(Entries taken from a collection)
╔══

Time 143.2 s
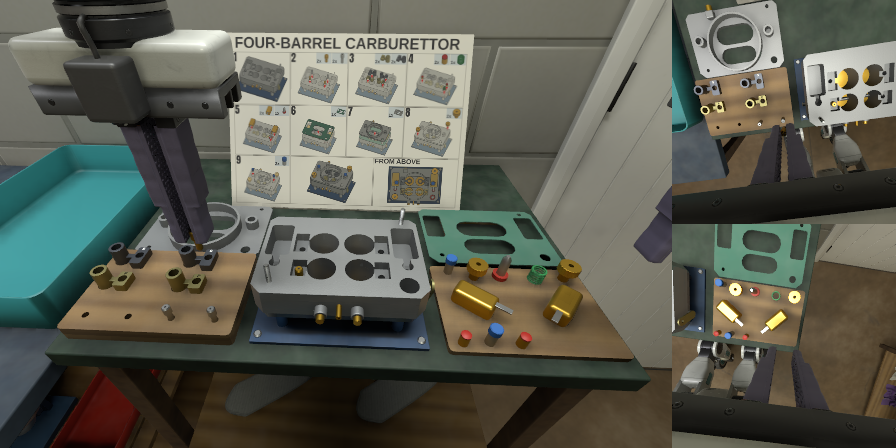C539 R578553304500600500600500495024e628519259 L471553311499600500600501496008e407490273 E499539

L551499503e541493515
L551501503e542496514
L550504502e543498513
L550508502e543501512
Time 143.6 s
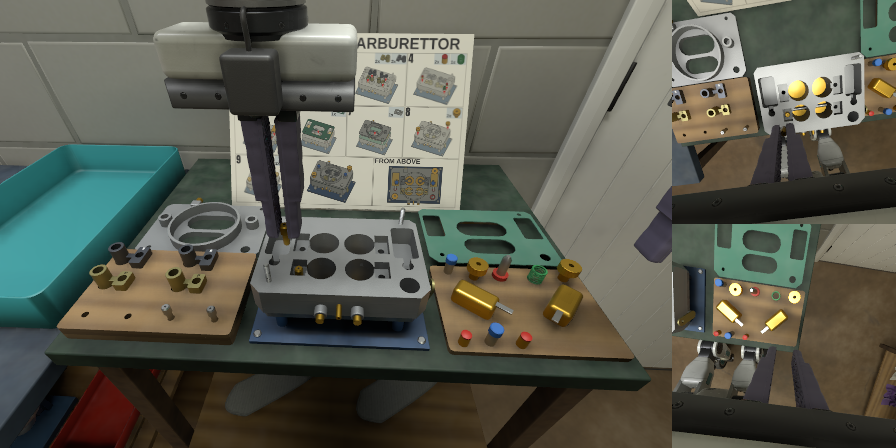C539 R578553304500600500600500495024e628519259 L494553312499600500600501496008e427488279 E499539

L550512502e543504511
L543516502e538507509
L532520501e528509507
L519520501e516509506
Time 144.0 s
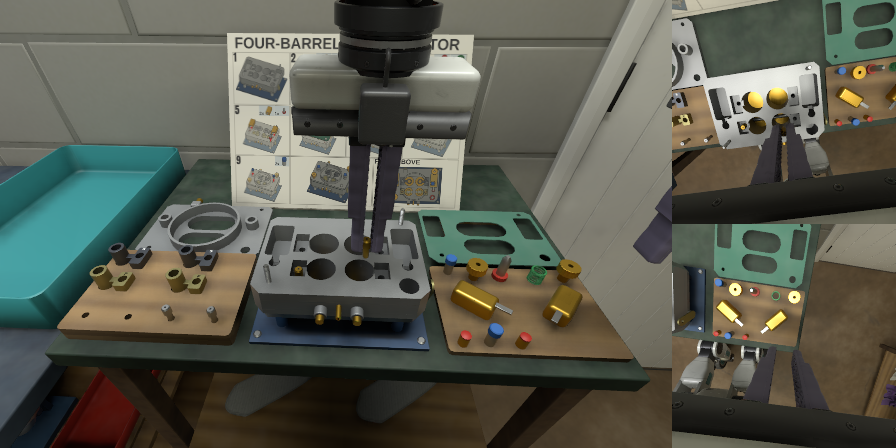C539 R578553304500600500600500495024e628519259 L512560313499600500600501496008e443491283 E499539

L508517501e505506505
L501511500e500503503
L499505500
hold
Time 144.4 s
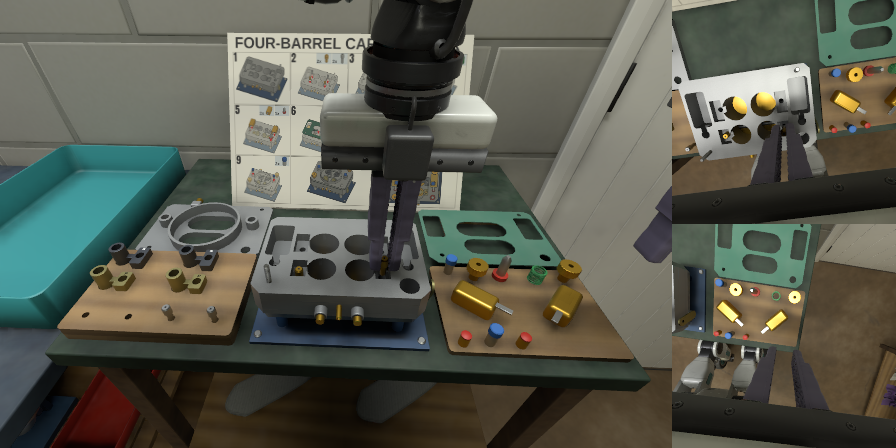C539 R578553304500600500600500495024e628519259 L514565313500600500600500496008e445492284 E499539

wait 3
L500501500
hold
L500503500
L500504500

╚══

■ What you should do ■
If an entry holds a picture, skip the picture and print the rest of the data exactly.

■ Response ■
Time 143.2 s
C539 R578553304500600500600500495024e628519259 L471553311499600500600501496008e407490273 E499539

L551499503e541493515
L551501503e542496514
L550504502e543498513
L550508502e543501512
Time 143.6 s
C539 R578553304500600500600500495024e628519259 L494553312499600500600501496008e427488279 E499539

L550512502e543504511
L543516502e538507509
L532520501e528509507
L519520501e516509506
Time 144.0 s
C539 R578553304500600500600500495024e628519259 L512560313499600500600501496008e443491283 E499539

L508517501e505506505
L501511500e500503503
L499505500
hold
Time 144.4 s
C539 R578553304500600500600500495024e628519259 L514565313500600500600500496008e445492284 E499539

wait 3
L500501500
hold
L500503500
L500504500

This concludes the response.